Scheme mandates proper tail-call optimization. A function that tail-calls itself consumes no additional stack. Iteration is expressed as recursion.

;; Naive recursion: grows the stack
(define (sum-naive lst)
  (if (null? lst)
      0
      (+ (car lst) (sum-naive (cdr lst)))))

;; Tail-recursive: the accumulator carries the result
(define (sum lst acc)
  (if (null? lst)
      acc
      (sum (cdr lst) (+ acc (car lst)))))  ; tail position

(define (sum-list lst) (sum lst 0))

(sum-list '(1 2 3 4 5))   ; => 15

;; Named let is idiomatic for loops with accumulators
(define (factorial n)
  (let loop ((i n) (acc 1))
    (if (<= i 1)
        acc
        (loop (- i 1) (* acc i)))))

(factorial 10)   ; => 3628800

9.3. Day 3: Macros via syntax-rules

syntax-rules is a pattern-based macro system. Patterns match on the structure of a form; templates produce new code. No parenthesis counting required.

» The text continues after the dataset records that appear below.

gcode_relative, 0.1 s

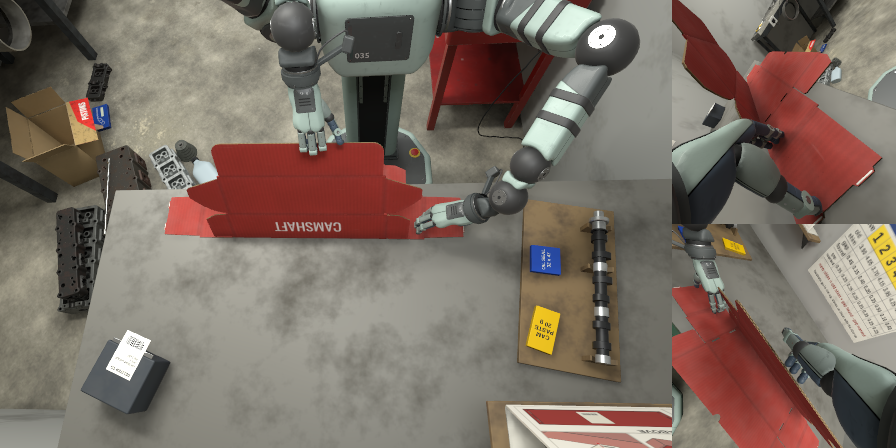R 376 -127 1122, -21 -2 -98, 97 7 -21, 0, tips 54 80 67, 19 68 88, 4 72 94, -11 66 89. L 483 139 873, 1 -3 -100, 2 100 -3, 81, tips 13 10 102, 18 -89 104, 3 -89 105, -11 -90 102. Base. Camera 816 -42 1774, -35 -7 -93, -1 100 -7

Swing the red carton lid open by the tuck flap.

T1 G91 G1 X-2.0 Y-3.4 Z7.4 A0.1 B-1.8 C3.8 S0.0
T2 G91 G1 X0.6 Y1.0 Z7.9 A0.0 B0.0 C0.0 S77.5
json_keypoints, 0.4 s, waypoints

;; while loop: not in standard Scheme, but trivial to add
(define-syntax while
  (syntax-rules ()
    [(while condition body ...)
     (let loop ()
       (when condition
         body ...
         (loop)))]))

(let ((i 0) (sum 0))
  (while (< i 10)
    (set! sum (+ sum i))
    (set! i (+ i 1)))
  sum)
;; => 45

;; swap!: exchange two variables
(define-syntax swap!
  (syntax-rules ()
    [(swap! a b)
     (let ((tmp a))
       (set! a b)
       (set! b tmp))]))

(let ((x 1) (y 2))
  (swap! x y)
  (list x y))
;; => (2 1)

;; and/or short-circuit — standard, but instructive to see the expansion:
;; (and a b c) => (if a (if b c #f) #f)
;; (or  a b c) => (let ((t a)) (if t t (or b c)))

9.4. Wrapping Up Scheme

Seven essential forms: lambda, define, if, cond, let, begin, quote. Everything else is a library or a macro. That simplicity is what makes Scheme the lingua franca of programming language research: a new idea fits in a page.